Jon Cooper told The Washington Times
that he was in the middle of drafting a fundraising email to send to 10,000 different individuals to solicit donations for Clinton when he said he realized he "just couldn't do it."
Cooper, an openly gay man who was a bundler for President Barack Obama's campaigns, was recruited by team Clinton as part of its elite group of early fundraisers called "HillStarters."
But he said that Clinton's lack of answers on foreign donations accepted by the Clinton Foundation
during her tenure at the State Department, the private server she kept her emails on while secretary of state, and her seemingly wavering commitment to liberal issues such as gay marriage and increasing the minimum wage are holding him back from throwing his full support behind her campaign.
"It's just the drip, drip, drip that is a little concerning, and I just wish that there would have been a more forceful response from the Clinton campaign to some of this," Cooper told The Times.
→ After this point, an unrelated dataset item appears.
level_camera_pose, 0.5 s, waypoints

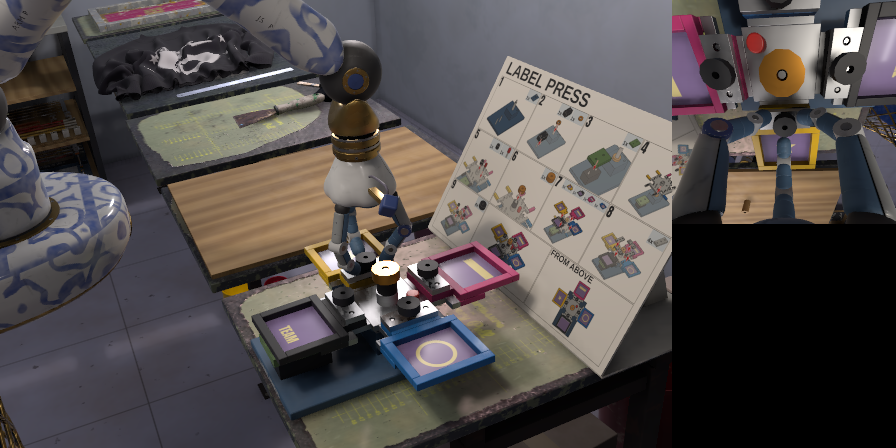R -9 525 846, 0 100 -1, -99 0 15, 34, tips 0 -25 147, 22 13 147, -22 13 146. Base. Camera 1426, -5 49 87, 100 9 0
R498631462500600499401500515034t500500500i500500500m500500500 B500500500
"I'm not saying there are any inherent weakness[es] in Hillary as a candidate, but there are some valid questions that are being raised by good people, and I think we need to have better answers to some of these questions," the New York businessman said.
"I would have hoped there would have been a strong and forceful and complete and detailed response to the questions that were raised," he said.
"That's a sign that they still need to do a bit of a better job in the top organizational structure of the campaign. They don't really have complete answers to these questions."
Despite Cooper's public reservations, he says that it doesn't mean he can't support Clinton at some point in the future, especially if she becomes the Democratic nominee.
However, the Times said that it does reflect the growing reservations about Clinton's campaign within the Democratic Party, and the call for someone to challenge her nomination.